診療科別に最適なIT化を実現する5つのポイント【連載コラム】医療ITの現場から

診療科によって診療スタイルが異なるように、その科目に適したIT化が望ましい。では、具体的にどう進めていけばいいのか? 電子カルテの選定を例に診療科の特性に応じたIT化のポイントを考えてみよう。

2012年06月07日 09時00分 公開
[大西大輔,メディキャスト]

診療科ごとに異なるIT化の重要ポイント

 電子カルテは診療所の約半分を占める内科への対応をベースに開発が進められてきました。そのため、内科の診療スタイルと異なる他の診療科では、導入が遅れる傾向があります。例えば、複数の診療科目がある総合病院では全体的に電子カルテの導入・運用が進められているのに、眼科だけが紙のままカルテを運用しているというケースもあります。
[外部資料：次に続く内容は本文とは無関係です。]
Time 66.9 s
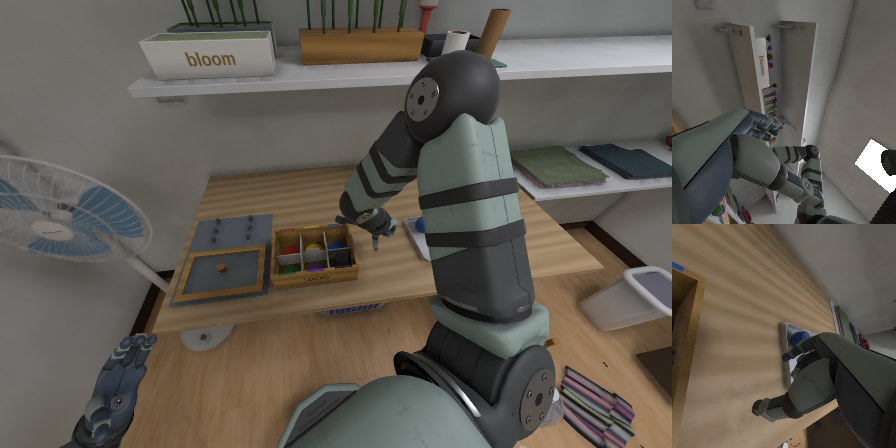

 電子カルテの誕生から約15年が経過し、眼科や産婦人科などの診療科に特化した電子カルテが発売されたり、各種の医療機器やPACS(医用画像管理システム)、予約システム、透析管理システム、リハビリ管理システムなどとの連携も進められ、診療所のIT化の動きが活発になっています。本稿では、診療科に応じたより最適なIT化を実現するために重要な電子カルテ選定の5つのポイントを紹介します。

1. 医療機器との連動を重視するか?

 診療科によって使用する医療機器はさまざまです。診療所のIT化は電子カルテが中心ですが、各種の医療機器からアウトプットされる情報をどのように管理し、電子カルテと連携していくかという点も重要になります。医療機器との連動性はIT化のスタイルを決定する要因の1つであり、IT化全体の投資コストにも大きく影響します。
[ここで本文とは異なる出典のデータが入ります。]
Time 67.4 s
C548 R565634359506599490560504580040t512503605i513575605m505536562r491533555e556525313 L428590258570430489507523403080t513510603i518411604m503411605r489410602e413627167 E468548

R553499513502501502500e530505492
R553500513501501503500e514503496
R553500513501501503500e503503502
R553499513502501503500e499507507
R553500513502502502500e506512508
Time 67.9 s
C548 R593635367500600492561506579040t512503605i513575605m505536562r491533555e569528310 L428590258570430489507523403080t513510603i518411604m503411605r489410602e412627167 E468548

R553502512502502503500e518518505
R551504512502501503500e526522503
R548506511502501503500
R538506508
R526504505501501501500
 例えば、内科ではCRや内視鏡、エコーなど多くの医療機器を使用するため、外部システムとの親和性がより重要となります。また、眼底カメラや眼圧計、視野計など特有の検査機器を使用する眼科、MRIの導入が進んでいる整形外科なども医療機器との連携を重視する必要があるでしょう。

2. 1日当たり患者数は多いか、少ないか?

 1日当たりの患者数が比較的多い耳鼻咽喉科や小児科では、電子カルテの操作性がその選定の最重要ポイントといえます。処置の合間にカルテをより迅速に入力するためには、ペンタブレットモニターによる手書き入力や医療クラークの活用などを考える必要があります。また、患者数が多いこれらの診療科では、予約管理システムとの連携性も選定要素として考慮した方がよいでしょう。

3. 診療内容(カルテの記載)は複雑か?

 カルテへの記載内容は、診療科によって大きく異なります。患者とのコミュニケーション(問診)がベースとなる診療科と、検査結果の記載が多い診療科では主訴・所見欄の記載スタイルは異なります。そのため、文章量や提出書類が多い心療内科ではテキスト入力やデータ転用などがスムーズに実施可能であることが重要です。また、心療内科では家系図、小児科では力価処方や体重計算機能、成長曲線など、診療科特有の機能を備えた電子カルテを選ぶこともポイントです。